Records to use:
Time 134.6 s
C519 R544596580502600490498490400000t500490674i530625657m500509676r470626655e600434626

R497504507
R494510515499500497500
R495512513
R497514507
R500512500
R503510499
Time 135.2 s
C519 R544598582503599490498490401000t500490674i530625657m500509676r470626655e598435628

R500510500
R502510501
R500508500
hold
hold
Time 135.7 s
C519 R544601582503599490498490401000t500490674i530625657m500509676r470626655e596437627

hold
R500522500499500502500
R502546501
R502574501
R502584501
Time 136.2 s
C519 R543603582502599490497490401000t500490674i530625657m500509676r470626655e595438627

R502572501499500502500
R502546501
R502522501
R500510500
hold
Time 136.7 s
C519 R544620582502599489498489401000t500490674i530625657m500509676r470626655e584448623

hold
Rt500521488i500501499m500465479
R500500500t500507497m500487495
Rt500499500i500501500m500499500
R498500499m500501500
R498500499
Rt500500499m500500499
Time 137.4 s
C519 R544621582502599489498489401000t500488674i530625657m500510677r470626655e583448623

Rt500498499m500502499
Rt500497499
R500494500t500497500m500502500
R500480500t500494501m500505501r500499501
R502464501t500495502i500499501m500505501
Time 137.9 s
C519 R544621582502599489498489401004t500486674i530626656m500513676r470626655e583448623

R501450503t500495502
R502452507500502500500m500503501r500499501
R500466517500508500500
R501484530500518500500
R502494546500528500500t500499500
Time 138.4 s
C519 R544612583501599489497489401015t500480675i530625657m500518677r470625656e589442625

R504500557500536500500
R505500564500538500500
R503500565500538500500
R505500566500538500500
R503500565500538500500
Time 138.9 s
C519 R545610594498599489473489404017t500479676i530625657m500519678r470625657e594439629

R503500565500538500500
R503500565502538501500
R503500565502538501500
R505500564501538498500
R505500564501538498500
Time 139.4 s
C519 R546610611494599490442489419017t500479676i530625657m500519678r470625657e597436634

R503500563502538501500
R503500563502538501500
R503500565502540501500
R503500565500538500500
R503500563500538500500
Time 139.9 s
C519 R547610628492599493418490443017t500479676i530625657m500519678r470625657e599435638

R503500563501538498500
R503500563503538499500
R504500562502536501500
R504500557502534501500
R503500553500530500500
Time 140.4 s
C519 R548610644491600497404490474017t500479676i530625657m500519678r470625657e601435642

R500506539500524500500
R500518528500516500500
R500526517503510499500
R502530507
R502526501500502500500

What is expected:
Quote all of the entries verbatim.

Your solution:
Time 134.6 s
C519 R544596580502600490498490400000t500490674i530625657m500509676r470626655e600434626

R497504507
R494510515499500497500
R495512513
R497514507
R500512500
R503510499
Time 135.2 s
C519 R544598582503599490498490401000t500490674i530625657m500509676r470626655e598435628

R500510500
R502510501
R500508500
hold
hold
Time 135.7 s
C519 R544601582503599490498490401000t500490674i530625657m500509676r470626655e596437627

hold
R500522500499500502500
R502546501
R502574501
R502584501
Time 136.2 s
C519 R543603582502599490497490401000t500490674i530625657m500509676r470626655e595438627

R502572501499500502500
R502546501
R502522501
R500510500
hold
Time 136.7 s
C519 R544620582502599489498489401000t500490674i530625657m500509676r470626655e584448623

hold
Rt500521488i500501499m500465479
R500500500t500507497m500487495
Rt500499500i500501500m500499500
R498500499m500501500
R498500499
Rt500500499m500500499
Time 137.4 s
C519 R544621582502599489498489401000t500488674i530625657m500510677r470626655e583448623

Rt500498499m500502499
Rt500497499
R500494500t500497500m500502500
R500480500t500494501m500505501r500499501
R502464501t500495502i500499501m500505501
Time 137.9 s
C519 R544621582502599489498489401004t500486674i530626656m500513676r470626655e583448623

R501450503t500495502
R502452507500502500500m500503501r500499501
R500466517500508500500
R501484530500518500500
R502494546500528500500t500499500
Time 138.4 s
C519 R544612583501599489497489401015t500480675i530625657m500518677r470625656e589442625

R504500557500536500500
R505500564500538500500
R503500565500538500500
R505500566500538500500
R503500565500538500500
Time 138.9 s
C519 R545610594498599489473489404017t500479676i530625657m500519678r470625657e594439629

R503500565500538500500
R503500565502538501500
R503500565502538501500
R505500564501538498500
R505500564501538498500
Time 139.4 s
C519 R546610611494599490442489419017t500479676i530625657m500519678r470625657e597436634

R503500563502538501500
R503500563502538501500
R503500565502540501500
R503500565500538500500
R503500563500538500500
Time 139.9 s
C519 R547610628492599493418490443017t500479676i530625657m500519678r470625657e599435638

R503500563501538498500
R503500563503538499500
R504500562502536501500
R504500557502534501500
R503500553500530500500
Time 140.4 s
C519 R548610644491600497404490474017t500479676i530625657m500519678r470625657e601435642

R500506539500524500500
R500518528500516500500
R500526517503510499500
R502530507
R502526501500502500500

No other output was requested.